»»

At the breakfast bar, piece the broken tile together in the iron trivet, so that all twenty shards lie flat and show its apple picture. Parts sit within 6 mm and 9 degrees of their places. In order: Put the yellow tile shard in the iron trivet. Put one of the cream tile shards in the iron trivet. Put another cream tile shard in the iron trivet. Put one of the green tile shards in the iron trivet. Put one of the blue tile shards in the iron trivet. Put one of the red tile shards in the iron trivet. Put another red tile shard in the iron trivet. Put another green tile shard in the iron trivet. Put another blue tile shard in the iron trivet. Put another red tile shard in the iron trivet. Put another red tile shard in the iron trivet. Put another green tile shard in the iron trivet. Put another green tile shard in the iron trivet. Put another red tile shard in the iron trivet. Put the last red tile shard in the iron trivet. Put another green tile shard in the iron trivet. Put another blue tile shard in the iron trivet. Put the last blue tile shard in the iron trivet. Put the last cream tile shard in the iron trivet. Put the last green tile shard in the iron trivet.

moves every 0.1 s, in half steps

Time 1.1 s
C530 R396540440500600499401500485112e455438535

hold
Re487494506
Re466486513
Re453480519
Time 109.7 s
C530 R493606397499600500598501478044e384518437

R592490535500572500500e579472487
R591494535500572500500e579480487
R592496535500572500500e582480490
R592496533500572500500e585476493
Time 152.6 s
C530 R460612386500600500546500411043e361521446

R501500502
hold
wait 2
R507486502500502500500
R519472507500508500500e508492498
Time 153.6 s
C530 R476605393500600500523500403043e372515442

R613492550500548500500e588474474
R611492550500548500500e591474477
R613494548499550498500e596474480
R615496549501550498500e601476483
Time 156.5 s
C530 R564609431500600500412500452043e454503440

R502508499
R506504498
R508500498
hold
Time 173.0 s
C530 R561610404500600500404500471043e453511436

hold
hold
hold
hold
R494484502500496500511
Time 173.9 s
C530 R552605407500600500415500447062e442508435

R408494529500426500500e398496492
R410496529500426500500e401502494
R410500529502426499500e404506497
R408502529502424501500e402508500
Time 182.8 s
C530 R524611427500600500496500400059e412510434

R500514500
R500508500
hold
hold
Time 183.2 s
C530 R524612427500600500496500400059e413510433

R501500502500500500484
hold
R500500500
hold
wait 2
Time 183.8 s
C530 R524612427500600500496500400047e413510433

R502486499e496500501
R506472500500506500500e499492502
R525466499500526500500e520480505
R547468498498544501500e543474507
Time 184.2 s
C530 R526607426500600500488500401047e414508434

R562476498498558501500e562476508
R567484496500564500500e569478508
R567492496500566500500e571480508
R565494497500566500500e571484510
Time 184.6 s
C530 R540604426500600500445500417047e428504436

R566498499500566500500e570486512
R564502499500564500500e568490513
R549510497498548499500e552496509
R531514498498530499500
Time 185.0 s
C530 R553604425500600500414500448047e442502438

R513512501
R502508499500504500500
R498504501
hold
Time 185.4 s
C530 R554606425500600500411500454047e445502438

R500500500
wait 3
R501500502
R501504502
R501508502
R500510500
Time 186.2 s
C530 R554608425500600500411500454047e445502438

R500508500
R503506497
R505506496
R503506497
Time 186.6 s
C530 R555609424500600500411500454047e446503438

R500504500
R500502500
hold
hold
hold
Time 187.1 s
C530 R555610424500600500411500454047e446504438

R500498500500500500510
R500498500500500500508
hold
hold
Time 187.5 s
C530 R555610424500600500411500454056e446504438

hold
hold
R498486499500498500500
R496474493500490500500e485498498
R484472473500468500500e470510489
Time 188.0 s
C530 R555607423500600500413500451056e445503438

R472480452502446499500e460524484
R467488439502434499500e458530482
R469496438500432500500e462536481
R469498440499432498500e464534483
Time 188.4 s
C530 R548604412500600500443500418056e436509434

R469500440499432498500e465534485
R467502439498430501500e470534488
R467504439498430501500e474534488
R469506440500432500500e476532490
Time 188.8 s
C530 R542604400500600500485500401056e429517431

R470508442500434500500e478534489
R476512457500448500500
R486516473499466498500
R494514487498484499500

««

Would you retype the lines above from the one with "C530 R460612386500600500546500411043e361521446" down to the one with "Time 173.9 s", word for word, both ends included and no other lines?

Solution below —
C530 R460612386500600500546500411043e361521446

R501500502
hold
wait 2
R507486502500502500500
R519472507500508500500e508492498
Time 153.6 s
C530 R476605393500600500523500403043e372515442

R613492550500548500500e588474474
R611492550500548500500e591474477
R613494548499550498500e596474480
R615496549501550498500e601476483
Time 156.5 s
C530 R564609431500600500412500452043e454503440

R502508499
R506504498
R508500498
hold
Time 173.0 s
C530 R561610404500600500404500471043e453511436

hold
hold
hold
hold
R494484502500496500511
Time 173.9 s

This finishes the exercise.